So, first of all, it’s worth noting the uniqueness of the USB-C port. The point is that it has so-called alternative modes. To simplify, this means that the USB-C connector can transfer data through other interfaces. For example, DisplayPort, HDMI and the same Thunderbolt. To simplify it further, imagine an analogy. There is some kind of pipe through which water flows. But inside the pipe can (this is not necessary) be divided into two or more segments. Water will flow through one, milk through the other, and wine through the third. You can choose drinks to your taste.

This is roughly how USB-C works. In most cases, there is no support for alternative modes as it is unnecessary, but if necessary, manufacturers use this port feature.

So, if a device has a Thunderbolt 3 “port,” this means that it actually has a USB-C port, which, among other things, also supports the TB3 interface. In general, do not confuse the concepts of interface and port.

Whatever generation the USB-C port is, it will not necessarily support TB3. Manufacturers always (or almost always) separately note support for TB3, since this is a very significant distinguishing feature.

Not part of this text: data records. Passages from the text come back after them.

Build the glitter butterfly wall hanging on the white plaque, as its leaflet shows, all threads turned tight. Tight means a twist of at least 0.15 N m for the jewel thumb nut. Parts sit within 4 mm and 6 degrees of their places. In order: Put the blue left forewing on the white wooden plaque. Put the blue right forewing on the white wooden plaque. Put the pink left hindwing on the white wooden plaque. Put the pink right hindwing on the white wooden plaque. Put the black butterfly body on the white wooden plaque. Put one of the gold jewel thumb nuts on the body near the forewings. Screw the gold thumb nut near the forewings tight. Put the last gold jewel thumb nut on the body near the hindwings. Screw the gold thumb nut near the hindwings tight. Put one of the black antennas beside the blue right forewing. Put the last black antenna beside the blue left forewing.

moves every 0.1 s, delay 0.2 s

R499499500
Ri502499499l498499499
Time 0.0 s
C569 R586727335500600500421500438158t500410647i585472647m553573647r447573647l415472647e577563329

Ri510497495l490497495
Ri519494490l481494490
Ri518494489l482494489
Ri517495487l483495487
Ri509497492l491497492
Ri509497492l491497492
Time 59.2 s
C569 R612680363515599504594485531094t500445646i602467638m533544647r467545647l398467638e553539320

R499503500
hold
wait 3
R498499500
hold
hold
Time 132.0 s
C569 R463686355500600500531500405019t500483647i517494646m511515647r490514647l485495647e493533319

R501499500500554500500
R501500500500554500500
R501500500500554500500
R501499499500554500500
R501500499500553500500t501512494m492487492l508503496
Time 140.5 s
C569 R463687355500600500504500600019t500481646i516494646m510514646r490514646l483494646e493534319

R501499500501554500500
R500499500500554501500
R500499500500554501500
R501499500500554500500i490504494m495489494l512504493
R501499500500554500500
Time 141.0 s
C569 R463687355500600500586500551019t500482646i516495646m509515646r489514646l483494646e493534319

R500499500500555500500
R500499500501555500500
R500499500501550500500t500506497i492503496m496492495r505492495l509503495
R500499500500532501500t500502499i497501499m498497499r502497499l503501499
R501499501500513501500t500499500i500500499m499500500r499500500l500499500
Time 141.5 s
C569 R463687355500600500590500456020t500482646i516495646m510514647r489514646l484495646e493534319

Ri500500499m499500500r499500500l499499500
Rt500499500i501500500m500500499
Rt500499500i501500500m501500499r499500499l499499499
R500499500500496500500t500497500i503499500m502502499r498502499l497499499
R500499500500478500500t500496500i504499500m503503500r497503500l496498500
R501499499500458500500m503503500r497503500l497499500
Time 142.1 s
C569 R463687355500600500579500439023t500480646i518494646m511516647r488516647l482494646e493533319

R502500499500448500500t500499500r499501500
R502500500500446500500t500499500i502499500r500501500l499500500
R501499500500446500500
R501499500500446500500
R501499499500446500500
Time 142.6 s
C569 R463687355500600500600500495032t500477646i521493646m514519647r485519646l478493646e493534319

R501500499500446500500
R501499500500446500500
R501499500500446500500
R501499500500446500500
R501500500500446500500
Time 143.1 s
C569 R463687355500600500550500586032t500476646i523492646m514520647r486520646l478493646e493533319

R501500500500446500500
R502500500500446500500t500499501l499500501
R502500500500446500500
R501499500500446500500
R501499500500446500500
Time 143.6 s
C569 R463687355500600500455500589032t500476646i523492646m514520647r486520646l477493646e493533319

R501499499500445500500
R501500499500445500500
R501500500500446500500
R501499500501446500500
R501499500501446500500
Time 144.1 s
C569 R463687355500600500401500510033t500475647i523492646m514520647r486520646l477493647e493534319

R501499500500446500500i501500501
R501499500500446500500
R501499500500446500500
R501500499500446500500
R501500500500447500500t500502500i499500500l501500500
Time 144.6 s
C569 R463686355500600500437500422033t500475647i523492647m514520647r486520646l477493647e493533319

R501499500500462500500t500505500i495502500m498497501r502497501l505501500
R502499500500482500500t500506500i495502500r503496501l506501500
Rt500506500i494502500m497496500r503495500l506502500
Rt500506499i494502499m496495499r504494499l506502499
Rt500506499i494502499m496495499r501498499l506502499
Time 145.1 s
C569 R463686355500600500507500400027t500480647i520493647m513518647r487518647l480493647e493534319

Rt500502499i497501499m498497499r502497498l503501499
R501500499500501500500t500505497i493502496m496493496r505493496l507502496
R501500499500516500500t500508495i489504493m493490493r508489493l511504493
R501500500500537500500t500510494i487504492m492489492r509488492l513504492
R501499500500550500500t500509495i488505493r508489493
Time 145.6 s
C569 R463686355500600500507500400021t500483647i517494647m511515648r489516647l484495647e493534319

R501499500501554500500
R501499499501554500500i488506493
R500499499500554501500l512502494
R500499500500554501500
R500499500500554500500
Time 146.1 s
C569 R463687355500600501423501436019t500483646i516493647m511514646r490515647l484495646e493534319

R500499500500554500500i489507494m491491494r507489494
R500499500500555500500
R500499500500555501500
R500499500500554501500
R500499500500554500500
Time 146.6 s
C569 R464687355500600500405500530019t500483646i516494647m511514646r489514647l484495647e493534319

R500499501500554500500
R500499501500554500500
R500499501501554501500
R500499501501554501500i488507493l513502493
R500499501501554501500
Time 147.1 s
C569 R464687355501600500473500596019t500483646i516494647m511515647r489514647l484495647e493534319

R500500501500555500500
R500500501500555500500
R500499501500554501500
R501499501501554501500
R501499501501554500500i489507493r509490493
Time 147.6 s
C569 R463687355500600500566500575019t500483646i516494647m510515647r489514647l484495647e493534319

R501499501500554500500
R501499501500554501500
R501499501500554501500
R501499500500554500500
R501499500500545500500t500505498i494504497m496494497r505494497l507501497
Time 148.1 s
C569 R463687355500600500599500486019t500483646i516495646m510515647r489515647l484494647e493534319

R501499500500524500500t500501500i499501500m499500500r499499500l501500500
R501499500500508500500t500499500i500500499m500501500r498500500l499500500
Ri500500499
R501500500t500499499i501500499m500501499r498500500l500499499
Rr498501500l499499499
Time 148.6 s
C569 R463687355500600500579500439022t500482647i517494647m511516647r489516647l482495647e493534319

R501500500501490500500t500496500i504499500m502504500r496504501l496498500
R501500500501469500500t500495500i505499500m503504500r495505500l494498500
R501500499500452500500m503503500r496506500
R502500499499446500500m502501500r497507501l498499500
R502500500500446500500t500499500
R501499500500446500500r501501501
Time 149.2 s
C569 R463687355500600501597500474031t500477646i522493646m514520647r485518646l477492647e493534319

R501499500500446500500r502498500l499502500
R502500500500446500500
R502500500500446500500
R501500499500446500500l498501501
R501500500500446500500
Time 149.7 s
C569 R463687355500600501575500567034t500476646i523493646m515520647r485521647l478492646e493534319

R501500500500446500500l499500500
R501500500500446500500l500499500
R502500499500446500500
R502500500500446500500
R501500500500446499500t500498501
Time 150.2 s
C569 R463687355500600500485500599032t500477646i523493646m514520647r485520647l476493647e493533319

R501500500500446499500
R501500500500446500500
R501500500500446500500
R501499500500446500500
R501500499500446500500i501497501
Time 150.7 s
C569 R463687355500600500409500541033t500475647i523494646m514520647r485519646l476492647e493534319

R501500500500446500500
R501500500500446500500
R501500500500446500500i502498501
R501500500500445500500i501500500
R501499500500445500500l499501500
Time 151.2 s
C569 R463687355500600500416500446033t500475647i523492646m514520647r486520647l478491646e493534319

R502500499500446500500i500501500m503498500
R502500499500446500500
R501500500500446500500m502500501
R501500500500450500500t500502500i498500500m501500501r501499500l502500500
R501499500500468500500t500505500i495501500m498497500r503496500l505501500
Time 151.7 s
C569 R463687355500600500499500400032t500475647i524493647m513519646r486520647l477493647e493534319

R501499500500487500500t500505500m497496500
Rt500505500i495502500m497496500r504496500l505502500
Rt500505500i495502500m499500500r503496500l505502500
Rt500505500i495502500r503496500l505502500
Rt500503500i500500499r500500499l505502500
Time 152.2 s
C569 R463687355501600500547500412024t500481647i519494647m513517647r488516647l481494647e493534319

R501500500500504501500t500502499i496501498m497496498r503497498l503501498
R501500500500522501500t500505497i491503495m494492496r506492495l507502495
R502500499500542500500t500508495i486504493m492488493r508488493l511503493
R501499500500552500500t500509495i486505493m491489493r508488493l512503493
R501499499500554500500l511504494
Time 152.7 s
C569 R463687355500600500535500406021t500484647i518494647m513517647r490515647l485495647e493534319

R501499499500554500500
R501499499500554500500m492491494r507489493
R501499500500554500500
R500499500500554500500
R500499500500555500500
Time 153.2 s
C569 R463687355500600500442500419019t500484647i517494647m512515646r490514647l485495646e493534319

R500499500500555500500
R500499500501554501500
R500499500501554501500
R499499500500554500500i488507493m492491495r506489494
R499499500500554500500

It is for this reason that the same external video cards that are connected only through TB3 cannot now become a fairly mass product and certainly cannot replace mobile gaming PCs. Simply because there simply aren’t that many suitable laptops. At one time there were rumors that Intel would add a TB3 controller to its chipsets, which would greatly simplify the situation and could make the interface as widespread as USB. However, this has not happened so far. Considering recent revelations regarding the postponement of the release of 10-nanometer CPUs, I can assume that, at best, integration should be expected next year, and perhaps Intel has completely abandoned this idea due to certain reasons, which will be discussed later.

Why is it now, even without the integration of controllers into chipsets, that TB3 is not widespread? The reasons are the same: the need to pay Intel and the need to buy expensive controllers. Unfortunately, I did not find current data on the price, but according to some leaks, in total this is several tens of dollars for one device. And if in the case of expensive laptops such a markup is insignificant, then in the budget segment it is unacceptable, given that not everyone needs the TB3 itself. By the way, this is another reason. There are very few devices that use this interface exclusively. These are external video cards, all sorts of NAS and some other devices that are needed by themselves, relatively speaking, only a few.

And now, actually, the question. Is there a future for Thunderbolt 3? Just a few months ago I would have assumed that this was possible. But recently, as I already said, Intel postponed the release of new CPUs to next year. That is, in the best case, chipsets with an integrated TB3 controller will appear in about a year. And then these are still just assumptions from scratch. If this does not happen, then another option is to reduce the cost of controllers and waive license fees from Intel. About a year or a year and a half ago, Intel claimed that it was going to do this, but since then I have not heard that the company did so. Well, the fact that there are no more devices with TB3 indicates the absence of changes in this matter.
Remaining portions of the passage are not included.